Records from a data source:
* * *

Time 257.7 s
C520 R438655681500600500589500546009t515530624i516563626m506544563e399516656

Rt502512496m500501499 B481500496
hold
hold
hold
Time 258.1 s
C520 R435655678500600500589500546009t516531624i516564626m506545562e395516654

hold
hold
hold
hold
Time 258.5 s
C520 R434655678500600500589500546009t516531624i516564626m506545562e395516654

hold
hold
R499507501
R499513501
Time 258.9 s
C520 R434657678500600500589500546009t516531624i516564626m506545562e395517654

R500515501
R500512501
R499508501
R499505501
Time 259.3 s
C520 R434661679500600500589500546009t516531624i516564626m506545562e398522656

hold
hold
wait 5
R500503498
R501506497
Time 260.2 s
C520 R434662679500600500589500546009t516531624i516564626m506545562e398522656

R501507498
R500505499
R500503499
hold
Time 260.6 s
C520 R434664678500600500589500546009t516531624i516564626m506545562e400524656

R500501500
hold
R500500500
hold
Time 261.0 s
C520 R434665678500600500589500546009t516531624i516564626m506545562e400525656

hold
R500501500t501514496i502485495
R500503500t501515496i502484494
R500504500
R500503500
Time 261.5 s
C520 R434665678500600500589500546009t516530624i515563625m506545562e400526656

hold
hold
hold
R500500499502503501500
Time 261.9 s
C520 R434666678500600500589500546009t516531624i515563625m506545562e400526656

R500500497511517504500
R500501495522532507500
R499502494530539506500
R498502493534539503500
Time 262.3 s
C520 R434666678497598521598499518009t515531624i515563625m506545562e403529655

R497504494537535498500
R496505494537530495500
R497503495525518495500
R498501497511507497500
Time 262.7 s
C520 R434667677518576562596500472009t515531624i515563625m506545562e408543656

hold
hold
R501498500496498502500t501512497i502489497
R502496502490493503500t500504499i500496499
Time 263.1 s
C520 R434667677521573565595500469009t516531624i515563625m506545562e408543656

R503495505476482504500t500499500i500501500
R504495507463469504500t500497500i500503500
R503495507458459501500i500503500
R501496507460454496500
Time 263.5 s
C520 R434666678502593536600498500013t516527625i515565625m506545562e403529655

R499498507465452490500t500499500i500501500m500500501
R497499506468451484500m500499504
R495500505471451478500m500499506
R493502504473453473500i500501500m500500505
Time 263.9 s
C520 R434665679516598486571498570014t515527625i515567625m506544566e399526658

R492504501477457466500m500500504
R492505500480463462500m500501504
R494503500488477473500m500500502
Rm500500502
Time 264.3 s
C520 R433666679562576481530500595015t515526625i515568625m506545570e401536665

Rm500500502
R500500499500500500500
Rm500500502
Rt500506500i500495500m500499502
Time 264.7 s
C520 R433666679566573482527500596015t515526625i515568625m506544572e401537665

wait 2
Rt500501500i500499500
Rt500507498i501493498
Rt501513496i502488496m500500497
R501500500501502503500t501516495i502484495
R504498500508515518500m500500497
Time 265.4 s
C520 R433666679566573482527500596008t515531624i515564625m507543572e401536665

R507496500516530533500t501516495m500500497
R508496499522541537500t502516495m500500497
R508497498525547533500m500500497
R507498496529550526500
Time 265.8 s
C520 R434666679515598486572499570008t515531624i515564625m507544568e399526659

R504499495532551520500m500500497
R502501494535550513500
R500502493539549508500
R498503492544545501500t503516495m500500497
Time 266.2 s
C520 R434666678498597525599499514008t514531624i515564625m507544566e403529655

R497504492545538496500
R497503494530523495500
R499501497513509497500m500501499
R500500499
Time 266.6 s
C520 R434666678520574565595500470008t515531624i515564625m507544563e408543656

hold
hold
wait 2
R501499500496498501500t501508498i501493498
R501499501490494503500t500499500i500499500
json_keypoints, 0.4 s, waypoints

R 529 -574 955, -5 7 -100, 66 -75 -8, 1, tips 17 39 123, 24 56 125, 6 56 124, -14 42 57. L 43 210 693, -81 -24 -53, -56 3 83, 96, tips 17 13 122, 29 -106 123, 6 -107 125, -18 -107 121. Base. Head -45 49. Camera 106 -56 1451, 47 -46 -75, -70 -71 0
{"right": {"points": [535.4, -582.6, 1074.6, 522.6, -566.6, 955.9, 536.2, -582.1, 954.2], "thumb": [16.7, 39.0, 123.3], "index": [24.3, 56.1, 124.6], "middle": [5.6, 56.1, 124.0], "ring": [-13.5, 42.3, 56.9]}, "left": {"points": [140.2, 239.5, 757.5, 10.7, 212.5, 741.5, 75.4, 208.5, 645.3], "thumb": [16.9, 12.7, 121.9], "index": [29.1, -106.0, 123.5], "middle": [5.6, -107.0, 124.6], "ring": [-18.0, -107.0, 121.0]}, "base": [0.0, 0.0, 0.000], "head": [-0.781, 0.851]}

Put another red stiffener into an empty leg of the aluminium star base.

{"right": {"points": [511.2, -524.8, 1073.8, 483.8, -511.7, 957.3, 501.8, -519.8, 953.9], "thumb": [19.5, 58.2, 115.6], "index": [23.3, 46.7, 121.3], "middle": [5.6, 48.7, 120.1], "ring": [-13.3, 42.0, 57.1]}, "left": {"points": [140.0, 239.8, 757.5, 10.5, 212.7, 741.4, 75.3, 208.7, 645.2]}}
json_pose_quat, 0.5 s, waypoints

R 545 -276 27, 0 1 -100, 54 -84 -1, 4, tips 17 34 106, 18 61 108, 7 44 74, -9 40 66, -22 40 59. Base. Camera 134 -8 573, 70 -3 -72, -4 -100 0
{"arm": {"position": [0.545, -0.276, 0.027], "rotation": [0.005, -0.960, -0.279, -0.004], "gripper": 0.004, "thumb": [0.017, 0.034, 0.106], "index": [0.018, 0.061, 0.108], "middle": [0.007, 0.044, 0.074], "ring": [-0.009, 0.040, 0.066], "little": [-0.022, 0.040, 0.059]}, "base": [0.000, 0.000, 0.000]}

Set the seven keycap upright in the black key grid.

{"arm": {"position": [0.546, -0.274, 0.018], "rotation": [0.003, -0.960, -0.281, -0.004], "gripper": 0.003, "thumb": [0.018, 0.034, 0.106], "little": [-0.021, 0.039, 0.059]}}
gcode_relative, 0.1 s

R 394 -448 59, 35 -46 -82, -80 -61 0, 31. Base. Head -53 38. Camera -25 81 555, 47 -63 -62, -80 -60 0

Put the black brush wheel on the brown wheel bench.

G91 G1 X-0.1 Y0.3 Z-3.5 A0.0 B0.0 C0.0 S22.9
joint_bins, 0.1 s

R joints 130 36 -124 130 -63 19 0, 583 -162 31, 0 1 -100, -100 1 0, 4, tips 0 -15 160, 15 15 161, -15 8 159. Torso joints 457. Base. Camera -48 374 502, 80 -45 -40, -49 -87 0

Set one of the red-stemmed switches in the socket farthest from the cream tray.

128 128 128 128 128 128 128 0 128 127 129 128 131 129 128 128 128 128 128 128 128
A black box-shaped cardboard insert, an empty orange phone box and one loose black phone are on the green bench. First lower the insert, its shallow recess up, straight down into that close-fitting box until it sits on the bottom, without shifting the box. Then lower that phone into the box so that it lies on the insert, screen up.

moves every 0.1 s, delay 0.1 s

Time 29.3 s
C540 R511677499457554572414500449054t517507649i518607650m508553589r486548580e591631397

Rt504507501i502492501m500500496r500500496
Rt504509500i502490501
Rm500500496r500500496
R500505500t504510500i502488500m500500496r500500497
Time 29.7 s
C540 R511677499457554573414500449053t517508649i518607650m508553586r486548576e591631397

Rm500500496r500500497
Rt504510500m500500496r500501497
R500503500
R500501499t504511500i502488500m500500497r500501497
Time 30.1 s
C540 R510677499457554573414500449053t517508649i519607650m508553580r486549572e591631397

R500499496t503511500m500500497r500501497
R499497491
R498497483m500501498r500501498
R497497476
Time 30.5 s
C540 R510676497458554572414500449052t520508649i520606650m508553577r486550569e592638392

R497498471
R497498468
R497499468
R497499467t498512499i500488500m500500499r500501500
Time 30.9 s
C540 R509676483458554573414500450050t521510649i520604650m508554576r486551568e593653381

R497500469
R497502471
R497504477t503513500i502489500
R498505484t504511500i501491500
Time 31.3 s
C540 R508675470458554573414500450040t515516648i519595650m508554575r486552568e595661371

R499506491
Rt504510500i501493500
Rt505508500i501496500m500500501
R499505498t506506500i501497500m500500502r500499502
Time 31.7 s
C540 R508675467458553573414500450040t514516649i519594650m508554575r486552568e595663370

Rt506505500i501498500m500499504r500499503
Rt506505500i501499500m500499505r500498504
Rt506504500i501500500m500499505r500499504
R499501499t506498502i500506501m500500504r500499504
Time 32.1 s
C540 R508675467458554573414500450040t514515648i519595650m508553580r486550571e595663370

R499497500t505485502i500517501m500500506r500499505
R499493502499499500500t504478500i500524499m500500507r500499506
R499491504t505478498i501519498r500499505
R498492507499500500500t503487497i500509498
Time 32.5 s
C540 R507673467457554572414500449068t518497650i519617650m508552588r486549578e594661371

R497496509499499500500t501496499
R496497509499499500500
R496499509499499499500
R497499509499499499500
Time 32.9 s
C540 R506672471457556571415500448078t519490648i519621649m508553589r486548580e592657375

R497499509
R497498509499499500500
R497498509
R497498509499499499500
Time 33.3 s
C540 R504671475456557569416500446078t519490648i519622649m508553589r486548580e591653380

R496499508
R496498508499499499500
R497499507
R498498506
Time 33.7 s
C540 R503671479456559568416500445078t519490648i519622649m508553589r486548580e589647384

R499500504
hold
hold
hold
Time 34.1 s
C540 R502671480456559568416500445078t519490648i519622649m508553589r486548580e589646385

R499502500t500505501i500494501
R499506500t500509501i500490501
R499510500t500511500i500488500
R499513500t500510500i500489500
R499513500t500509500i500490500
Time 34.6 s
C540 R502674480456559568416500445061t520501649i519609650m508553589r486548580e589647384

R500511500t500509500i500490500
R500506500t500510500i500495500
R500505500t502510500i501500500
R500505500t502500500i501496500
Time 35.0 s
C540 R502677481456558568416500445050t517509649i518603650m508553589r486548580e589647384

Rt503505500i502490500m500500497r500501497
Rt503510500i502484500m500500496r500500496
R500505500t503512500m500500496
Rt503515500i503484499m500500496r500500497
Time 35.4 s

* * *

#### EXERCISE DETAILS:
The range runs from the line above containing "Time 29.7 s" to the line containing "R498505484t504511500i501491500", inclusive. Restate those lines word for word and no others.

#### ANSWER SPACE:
Time 29.7 s
C540 R511677499457554573414500449053t517508649i518607650m508553586r486548576e591631397

Rm500500496r500500497
Rt504510500m500500496r500501497
R500503500
R500501499t504511500i502488500m500500497r500501497
Time 30.1 s
C540 R510677499457554573414500449053t517508649i519607650m508553580r486549572e591631397

R500499496t503511500m500500497r500501497
R499497491
R498497483m500501498r500501498
R497497476
Time 30.5 s
C540 R510676497458554572414500449052t520508649i520606650m508553577r486550569e592638392

R497498471
R497498468
R497499468
R497499467t498512499i500488500m500500499r500501500
Time 30.9 s
C540 R509676483458554573414500450050t521510649i520604650m508554576r486551568e593653381

R497500469
R497502471
R497504477t503513500i502489500
R498505484t504511500i501491500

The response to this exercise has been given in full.